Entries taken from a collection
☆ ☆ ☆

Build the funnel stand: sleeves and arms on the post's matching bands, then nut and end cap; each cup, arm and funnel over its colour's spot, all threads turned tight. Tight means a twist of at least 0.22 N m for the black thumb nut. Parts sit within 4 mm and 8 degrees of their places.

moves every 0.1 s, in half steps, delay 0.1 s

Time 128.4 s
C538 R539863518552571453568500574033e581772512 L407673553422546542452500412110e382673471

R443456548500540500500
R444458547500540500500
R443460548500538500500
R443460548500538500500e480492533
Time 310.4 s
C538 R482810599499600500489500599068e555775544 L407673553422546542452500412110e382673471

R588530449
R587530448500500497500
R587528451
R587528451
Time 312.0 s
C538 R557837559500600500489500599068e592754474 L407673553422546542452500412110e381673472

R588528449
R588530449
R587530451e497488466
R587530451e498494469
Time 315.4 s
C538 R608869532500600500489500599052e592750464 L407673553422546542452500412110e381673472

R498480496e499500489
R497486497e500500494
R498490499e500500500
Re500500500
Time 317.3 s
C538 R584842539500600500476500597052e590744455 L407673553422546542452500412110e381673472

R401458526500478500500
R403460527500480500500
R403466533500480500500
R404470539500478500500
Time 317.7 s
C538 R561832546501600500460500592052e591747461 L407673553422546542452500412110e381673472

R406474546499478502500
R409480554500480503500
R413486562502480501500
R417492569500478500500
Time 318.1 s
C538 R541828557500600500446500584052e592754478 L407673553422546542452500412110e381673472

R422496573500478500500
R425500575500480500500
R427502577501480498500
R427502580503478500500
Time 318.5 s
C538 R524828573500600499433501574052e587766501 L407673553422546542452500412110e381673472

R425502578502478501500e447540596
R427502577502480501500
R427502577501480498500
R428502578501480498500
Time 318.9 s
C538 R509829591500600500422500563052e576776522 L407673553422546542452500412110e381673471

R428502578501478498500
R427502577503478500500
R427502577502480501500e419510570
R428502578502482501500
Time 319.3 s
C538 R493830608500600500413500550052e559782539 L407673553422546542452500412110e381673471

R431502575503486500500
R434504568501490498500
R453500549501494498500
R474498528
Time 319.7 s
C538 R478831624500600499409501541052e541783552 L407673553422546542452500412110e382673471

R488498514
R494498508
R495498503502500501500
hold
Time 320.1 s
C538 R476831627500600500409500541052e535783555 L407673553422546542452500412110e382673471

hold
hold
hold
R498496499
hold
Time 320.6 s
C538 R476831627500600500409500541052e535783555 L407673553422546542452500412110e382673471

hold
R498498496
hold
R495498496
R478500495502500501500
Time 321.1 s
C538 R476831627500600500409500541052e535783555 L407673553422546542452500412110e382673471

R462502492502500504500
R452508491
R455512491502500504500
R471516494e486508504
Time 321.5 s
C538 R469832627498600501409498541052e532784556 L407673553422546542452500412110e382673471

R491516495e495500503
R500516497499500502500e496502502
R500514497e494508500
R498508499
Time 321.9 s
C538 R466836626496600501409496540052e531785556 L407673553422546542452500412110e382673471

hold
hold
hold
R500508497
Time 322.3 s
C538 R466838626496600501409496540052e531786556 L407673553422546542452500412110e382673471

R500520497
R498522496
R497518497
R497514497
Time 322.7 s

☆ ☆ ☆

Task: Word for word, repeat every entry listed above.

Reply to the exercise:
Build the funnel stand: sleeves and arms on the post's matching bands, then nut and end cap; each cup, arm and funnel over its colour's spot, all threads turned tight. Tight means a twist of at least 0.22 N m for the black thumb nut. Parts sit within 4 mm and 8 degrees of their places.

moves every 0.1 s, in half steps, delay 0.1 s

Time 128.4 s
C538 R539863518552571453568500574033e581772512 L407673553422546542452500412110e382673471

R443456548500540500500
R444458547500540500500
R443460548500538500500
R443460548500538500500e480492533
Time 310.4 s
C538 R482810599499600500489500599068e555775544 L407673553422546542452500412110e382673471

R588530449
R587530448500500497500
R587528451
R587528451
Time 312.0 s
C538 R557837559500600500489500599068e592754474 L407673553422546542452500412110e381673472

R588528449
R588530449
R587530451e497488466
R587530451e498494469
Time 315.4 s
C538 R608869532500600500489500599052e592750464 L407673553422546542452500412110e381673472

R498480496e499500489
R497486497e500500494
R498490499e500500500
Re500500500
Time 317.3 s
C538 R584842539500600500476500597052e590744455 L407673553422546542452500412110e381673472

R401458526500478500500
R403460527500480500500
R403466533500480500500
R404470539500478500500
Time 317.7 s
C538 R561832546501600500460500592052e591747461 L407673553422546542452500412110e381673472

R406474546499478502500
R409480554500480503500
R413486562502480501500
R417492569500478500500
Time 318.1 s
C538 R541828557500600500446500584052e592754478 L407673553422546542452500412110e381673472

R422496573500478500500
R425500575500480500500
R427502577501480498500
R427502580503478500500
Time 318.5 s
C538 R524828573500600499433501574052e587766501 L407673553422546542452500412110e381673472

R425502578502478501500e447540596
R427502577502480501500
R427502577501480498500
R428502578501480498500
Time 318.9 s
C538 R509829591500600500422500563052e576776522 L407673553422546542452500412110e381673471

R428502578501478498500
R427502577503478500500
R427502577502480501500e419510570
R428502578502482501500
Time 319.3 s
C538 R493830608500600500413500550052e559782539 L407673553422546542452500412110e381673471

R431502575503486500500
R434504568501490498500
R453500549501494498500
R474498528
Time 319.7 s
C538 R478831624500600499409501541052e541783552 L407673553422546542452500412110e382673471

R488498514
R494498508
R495498503502500501500
hold
Time 320.1 s
C538 R476831627500600500409500541052e535783555 L407673553422546542452500412110e382673471

hold
hold
hold
R498496499
hold
Time 320.6 s
C538 R476831627500600500409500541052e535783555 L407673553422546542452500412110e382673471

hold
R498498496
hold
R495498496
R478500495502500501500
Time 321.1 s
C538 R476831627500600500409500541052e535783555 L407673553422546542452500412110e382673471

R462502492502500504500
R452508491
R455512491502500504500
R471516494e486508504
Time 321.5 s
C538 R469832627498600501409498541052e532784556 L407673553422546542452500412110e382673471

R491516495e495500503
R500516497499500502500e496502502
R500514497e494508500
R498508499
Time 321.9 s
C538 R466836626496600501409496540052e531785556 L407673553422546542452500412110e382673471

hold
hold
hold
R500508497
Time 322.3 s
C538 R466838626496600501409496540052e531786556 L407673553422546542452500412110e382673471

R500520497
R498522496
R497518497
R497514497
Time 322.7 s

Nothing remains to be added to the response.